Question

A motor of power \(P_0\) is used to deliver water at a certain rate through a given horizontal pipe. To increase the rate of flow of water through the same pipe \(n\) times, the power of the motor is increased to \(P_1\).
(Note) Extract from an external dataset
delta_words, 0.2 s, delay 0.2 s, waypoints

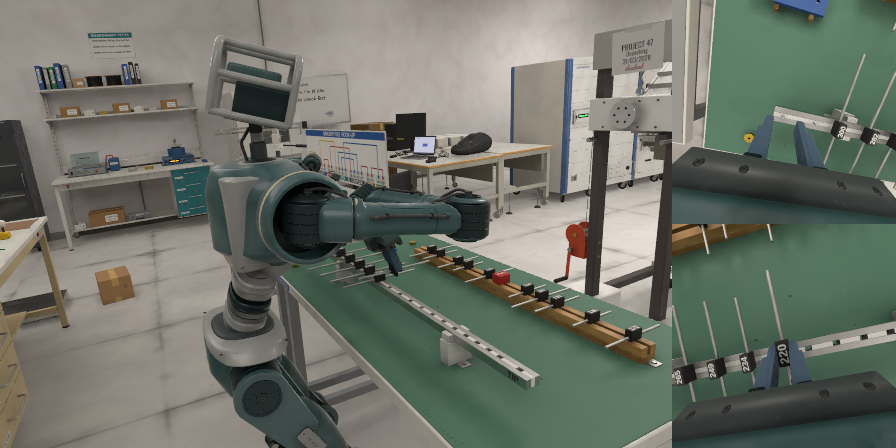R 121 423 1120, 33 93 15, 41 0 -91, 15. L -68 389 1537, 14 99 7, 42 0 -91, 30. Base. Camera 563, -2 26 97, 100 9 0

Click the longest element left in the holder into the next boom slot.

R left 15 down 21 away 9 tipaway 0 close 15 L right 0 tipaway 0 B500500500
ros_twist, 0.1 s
The ratio of \(P_1\) to \(P_0\) is

• A. \(n^3 : 1\)
• B. \(n^2 : 1\)
• C. \(n : 1\)
• D. \(n^4 : 1\)

Hint:

In practical pipe flow systems, power required generally scales as cube of flow rate: \(P \propto Q^3\).

Answer 1

The Correct Option is A

Step 1: Use Poiseuille’s law relation.
For flow through a pipe:
\[ Q \propto \Delta P \]
And power delivered is:
\[ P = \Delta P \cdot Q \]
Step 2: Express power in terms of flow rate.
Since \(\Delta P \propto Q\),
\[ P \propto Q \cdot Q = Q^2 \]
But for turbulent or real pipe systems, motor power varies approximately as:
\[ P \propto Q^3 \]
Step 3: Apply scaling.
If \(Q\) becomes \(nQ\), then:
\[ P_1 = n^3 P_0 \]
So ratio is:
\[ P_1 : P_0 = n^3 : 1 \]
Final Answer: \[ \boxed{n^3 : 1} \]